К кафедре подходит священник и тихо обращается к маме. Я его не знаю. Мать никогда не отличалась особой набожностью, но сейчас обнимает его с таким рвением, точно готова немедленно покреститься в первой же попавшейся луже.
Спустя минуту она принимается вопить, перекрикивая безликую музыку, играющую на заднем фоне. Что ее взбесило, интересно?
– Его убили! Так и скажите в своей проповеди! Нет на свете справедливости, так и скажите!
И тут, словно по сигналу, входит Захаров. Поверх костюма накинуто неизменное длинное черное пальто. На булавке для галстука переливается фальшивый Бриллиант Бессмертия. Взгляд холодный и жесткий – прямо не глаза, а стекляшки.
– Поверить не могу: ему хватило наглости сюда явиться, – тихонько говорю я и встаю, но Баррон хватает меня за руку.
Рядом с отцом Лила. Я не видел ее с того самого ужасного разговора в Веллингфорде. Золотистые волосы вымокли из-за дождя, она вся в черном, только на лице необычайно ярко выделяется красная помада.
Лила смотрит на меня, а потом замечает Баррона и, сразу же посуровев, усаживается на стул.

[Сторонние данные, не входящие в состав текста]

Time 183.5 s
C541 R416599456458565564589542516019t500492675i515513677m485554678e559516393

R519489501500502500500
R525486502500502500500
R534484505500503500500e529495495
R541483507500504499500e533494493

– Хорошо бы кто-нибудь унял вон ту мою доченьку, – дедушка показывает на маму, будто доченек у него не одна, а несколько, и можно случайно перепутать. – Аж с улицы слышно.

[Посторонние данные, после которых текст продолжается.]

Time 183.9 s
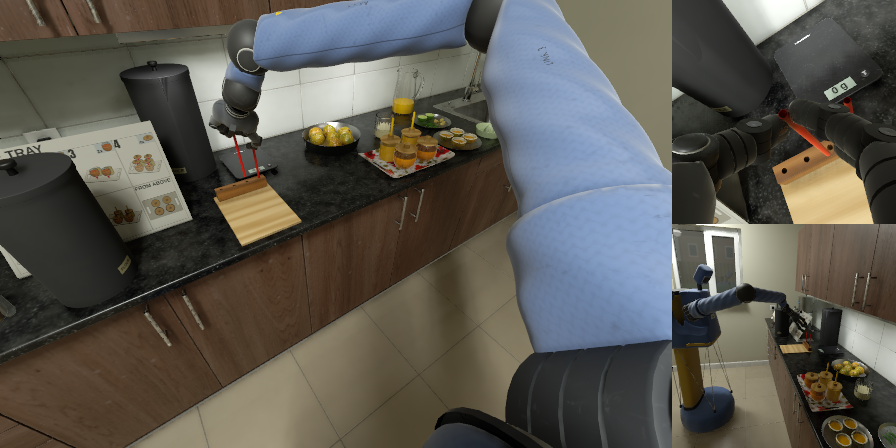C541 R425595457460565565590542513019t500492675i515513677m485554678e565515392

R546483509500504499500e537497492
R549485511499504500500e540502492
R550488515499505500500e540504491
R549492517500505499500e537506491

Я и не заметил, как он вошел. Встряхнув зонтик, дед неодобрительно хмурится. Я вздыхаю от облегчения, как же здо́рово, что он здесь.
Старик треплет меня по волосам, как маленького.
Священник прокашливается, и все медленно затихают и рассаживаются по местам. Мать все еще рыдает, а чуть позже принимается стенать так громко, что проповеди почти не слышно.
Как бы, интересно, Филип себя чувствовал на собственных похоронах? Наверное, огорчился бы, что Мора не привезла сына попрощаться; застыдился бы мамы; и скорее всего, страшно разозлился при виде меня.
– Филип был воином в царствии Божьем, – вещает пастор. – Теперь он в воинстве ангельском.